We require that Istio Pilot code contributions pass all linters defined by the check script:
bin/check.sh
Note: You need to set up Go-compatible build environment first, since the linters do not use Bazel.
We follow Golang unit testing practice of creating source_test.go
next to source.go
files that provide sufficient coverage of the functionality. These tests can also be run using bazel
with additional strict dependency declarations.
For tests that require Kubernetes access, we rely on the client libraries and .kube/config
file that needs to be linked into your repository directory as platform/kube/config
. Kubernetes tests use this file to authenticate and access the cluster.
Each test creates a temporary namespace and deletes it on completion.
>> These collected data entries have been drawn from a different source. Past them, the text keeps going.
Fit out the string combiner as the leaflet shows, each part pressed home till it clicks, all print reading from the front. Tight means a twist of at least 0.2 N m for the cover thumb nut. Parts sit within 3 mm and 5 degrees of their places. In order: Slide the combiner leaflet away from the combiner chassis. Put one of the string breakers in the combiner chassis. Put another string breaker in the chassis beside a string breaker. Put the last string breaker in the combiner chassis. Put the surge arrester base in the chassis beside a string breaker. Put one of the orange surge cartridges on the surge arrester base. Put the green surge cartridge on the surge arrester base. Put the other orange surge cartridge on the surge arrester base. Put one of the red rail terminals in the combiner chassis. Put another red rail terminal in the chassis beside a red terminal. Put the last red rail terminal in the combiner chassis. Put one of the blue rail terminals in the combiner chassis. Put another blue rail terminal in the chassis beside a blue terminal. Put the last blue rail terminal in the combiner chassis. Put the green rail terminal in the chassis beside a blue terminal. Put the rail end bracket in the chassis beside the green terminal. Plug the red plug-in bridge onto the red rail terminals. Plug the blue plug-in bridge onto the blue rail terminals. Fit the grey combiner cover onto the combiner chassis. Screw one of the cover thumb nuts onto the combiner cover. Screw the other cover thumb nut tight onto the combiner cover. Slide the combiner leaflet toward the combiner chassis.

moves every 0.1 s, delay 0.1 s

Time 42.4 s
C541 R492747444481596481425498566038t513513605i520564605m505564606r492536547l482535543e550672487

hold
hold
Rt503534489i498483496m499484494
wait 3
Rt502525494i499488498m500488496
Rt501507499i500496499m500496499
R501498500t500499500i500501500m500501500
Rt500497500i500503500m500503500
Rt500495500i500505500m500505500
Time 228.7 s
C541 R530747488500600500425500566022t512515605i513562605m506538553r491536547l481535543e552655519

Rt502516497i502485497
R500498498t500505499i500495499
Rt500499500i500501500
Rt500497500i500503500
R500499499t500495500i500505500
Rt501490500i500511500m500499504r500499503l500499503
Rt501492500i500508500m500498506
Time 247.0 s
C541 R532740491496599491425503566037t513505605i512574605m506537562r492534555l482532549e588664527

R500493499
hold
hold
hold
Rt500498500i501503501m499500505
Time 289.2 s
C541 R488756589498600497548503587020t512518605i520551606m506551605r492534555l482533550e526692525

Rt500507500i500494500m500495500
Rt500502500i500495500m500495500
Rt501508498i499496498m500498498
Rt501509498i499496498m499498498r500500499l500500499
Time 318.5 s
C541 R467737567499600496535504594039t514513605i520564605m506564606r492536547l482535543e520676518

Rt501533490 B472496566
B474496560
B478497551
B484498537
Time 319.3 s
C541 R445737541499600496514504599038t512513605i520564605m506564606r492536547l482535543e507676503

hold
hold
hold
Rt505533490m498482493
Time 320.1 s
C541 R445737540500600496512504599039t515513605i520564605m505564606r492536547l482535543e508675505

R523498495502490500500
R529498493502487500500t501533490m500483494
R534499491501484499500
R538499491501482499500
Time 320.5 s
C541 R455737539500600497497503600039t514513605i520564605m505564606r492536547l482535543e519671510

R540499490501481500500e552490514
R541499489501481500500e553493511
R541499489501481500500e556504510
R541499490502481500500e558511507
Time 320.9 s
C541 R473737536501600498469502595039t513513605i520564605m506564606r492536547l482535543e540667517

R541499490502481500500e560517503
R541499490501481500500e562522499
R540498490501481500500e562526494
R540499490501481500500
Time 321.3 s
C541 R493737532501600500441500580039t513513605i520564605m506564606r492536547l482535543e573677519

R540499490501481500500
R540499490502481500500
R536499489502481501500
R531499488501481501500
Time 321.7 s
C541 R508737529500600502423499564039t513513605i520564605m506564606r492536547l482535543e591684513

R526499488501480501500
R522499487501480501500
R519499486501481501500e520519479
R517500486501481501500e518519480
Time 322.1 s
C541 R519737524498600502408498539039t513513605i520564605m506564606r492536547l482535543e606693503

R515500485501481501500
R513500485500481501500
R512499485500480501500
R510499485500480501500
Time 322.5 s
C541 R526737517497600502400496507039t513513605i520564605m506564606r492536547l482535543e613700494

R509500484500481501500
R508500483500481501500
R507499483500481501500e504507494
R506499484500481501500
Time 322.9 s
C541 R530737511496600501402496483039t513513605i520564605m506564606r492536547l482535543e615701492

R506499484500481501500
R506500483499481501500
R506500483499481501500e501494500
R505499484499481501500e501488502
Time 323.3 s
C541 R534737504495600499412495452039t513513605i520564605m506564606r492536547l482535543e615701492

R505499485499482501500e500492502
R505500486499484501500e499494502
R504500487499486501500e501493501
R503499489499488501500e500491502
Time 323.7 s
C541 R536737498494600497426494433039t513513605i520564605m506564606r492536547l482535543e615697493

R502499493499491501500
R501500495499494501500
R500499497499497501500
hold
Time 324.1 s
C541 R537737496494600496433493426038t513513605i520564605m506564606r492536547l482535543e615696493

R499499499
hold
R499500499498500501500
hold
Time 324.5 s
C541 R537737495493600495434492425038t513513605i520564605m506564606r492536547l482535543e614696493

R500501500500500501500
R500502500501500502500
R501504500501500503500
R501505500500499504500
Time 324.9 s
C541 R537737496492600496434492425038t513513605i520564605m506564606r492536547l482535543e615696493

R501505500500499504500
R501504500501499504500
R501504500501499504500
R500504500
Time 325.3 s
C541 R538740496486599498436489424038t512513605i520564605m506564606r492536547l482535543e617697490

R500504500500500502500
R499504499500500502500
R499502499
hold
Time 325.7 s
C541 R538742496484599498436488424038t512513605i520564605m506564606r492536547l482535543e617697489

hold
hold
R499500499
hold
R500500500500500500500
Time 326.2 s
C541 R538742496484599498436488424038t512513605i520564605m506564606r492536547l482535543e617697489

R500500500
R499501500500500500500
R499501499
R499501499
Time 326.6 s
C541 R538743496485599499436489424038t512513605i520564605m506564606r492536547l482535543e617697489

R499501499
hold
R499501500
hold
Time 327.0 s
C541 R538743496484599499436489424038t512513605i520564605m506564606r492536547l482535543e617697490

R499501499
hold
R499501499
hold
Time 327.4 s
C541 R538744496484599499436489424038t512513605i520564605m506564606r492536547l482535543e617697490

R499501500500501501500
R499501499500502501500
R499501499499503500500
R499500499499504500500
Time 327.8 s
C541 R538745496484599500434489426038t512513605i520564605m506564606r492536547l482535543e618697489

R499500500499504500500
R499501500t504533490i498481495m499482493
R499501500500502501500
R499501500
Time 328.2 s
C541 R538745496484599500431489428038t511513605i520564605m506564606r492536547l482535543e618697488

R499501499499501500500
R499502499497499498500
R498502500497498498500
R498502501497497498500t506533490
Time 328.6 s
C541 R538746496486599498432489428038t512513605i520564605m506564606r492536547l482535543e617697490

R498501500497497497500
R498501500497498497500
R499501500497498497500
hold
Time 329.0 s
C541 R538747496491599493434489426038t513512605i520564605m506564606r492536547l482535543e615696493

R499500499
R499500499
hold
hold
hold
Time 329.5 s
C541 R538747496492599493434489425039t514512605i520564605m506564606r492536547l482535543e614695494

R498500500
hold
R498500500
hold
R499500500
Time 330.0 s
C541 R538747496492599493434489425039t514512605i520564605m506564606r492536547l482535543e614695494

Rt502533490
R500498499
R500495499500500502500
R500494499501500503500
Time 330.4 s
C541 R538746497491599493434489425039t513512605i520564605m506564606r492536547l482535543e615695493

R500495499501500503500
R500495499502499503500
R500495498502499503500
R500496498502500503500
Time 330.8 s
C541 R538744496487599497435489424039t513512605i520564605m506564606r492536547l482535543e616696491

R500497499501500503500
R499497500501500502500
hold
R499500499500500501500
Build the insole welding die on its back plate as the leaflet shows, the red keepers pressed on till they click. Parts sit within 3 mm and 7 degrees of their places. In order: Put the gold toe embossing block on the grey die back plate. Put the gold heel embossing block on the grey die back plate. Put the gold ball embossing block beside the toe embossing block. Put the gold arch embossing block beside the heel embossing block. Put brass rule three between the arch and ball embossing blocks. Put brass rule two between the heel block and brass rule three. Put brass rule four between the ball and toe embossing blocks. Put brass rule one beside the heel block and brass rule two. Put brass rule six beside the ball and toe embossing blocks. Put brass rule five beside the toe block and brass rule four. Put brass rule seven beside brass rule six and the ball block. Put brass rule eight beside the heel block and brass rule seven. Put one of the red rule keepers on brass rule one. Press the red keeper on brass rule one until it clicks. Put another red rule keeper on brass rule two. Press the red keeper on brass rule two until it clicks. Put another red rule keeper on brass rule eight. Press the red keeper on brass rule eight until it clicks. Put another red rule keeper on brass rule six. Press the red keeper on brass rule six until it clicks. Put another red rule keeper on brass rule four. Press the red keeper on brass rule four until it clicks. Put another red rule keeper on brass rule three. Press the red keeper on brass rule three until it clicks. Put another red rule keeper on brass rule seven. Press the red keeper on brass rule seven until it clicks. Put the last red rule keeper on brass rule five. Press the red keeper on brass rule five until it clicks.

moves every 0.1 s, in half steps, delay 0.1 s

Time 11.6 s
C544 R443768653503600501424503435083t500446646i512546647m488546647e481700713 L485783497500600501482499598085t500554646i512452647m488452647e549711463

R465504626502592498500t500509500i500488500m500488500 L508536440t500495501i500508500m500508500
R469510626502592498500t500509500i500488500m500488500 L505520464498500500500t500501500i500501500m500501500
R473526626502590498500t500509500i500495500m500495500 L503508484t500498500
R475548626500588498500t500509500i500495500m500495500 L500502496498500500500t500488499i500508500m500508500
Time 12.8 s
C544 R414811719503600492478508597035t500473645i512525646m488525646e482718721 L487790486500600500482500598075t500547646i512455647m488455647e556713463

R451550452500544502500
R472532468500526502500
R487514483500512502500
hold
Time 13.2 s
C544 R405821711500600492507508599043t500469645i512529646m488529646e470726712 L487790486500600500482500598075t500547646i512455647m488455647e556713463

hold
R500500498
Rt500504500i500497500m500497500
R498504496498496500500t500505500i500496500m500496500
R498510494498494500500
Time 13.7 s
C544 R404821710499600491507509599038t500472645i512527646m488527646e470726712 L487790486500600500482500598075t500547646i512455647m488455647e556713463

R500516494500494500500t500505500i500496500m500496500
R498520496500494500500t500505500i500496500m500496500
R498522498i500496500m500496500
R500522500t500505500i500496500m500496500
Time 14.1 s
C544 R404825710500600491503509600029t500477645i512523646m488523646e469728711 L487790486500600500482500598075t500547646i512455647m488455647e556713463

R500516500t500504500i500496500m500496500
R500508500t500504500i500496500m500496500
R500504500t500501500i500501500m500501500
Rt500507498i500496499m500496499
For tests that require systems integration, such as invoking the proxy with a special configuration, we capture the desired output as golden artifacts and save the artifacts in the repository. Validation tests compare generated output against the desired output. For example, Envoy configuration test data contains auto-generated proxy configuration. If you make changes to the config generation, you also need to create or update the golden artifact in the same pull request. The test library can automatically refresh all golden artifacts if you pass a special environment variable:
env REFRESH_GOLDEN=true go test -v istio.io/pilot/...
Istio Pilot runs end-to-end tests as part of the presubmit check. The test driver is a Golang program that creates a temporary namespace, deploys Istio components, send requests from apps in the cluster, and checks that traffic obeys the desired routing policies. The end-to-end test is entirely hermetic: test applications and Istio Pilot docker images are generated on each run. This means you need to have a docker registry to host your images, which then needs to be passed with -hub
flag. The test driver is invoked using the e2e script.
The following Bazel command generates Docker images for the proxy agent and proxy container, then pushes them to a repository:
./bin/push-docker --hub=your-testing-hub/repo
Istio Pilot also produces debug images in addition to the default bare images. These images have suffix _debug
and include additional tools such as curl
in the base image as well as debug-enabled Envoy builds. You might need to grant security privileges to the container spec for root access:
securityContext:
privileged: true
The proxy injection process redirects all inbound and outbound traffic through
the proxy via iptables. This can sometimes be undesirable while debugging, e.g.
trying to install additional test tools via apt-get. Use
proxy-redirection-clear
to temporarily disable the iptable redirection rules
and proxy-redirection-restore
to restore them.
The integration tests use a test mixer server that implements Mixer protocol but provides a programming interface to hardcode test behaviors. The implementation is located here.
Istio Pilot uses glog library for all its logging. We encourage extensive logging at the appropriate log levels. As a hint to the log level selection, level 10 is the most verbose (Kubernetes will show all its HTTP requests), level 2 is used by default in the integration tests, level 4 turns on extensive logging in the proxy.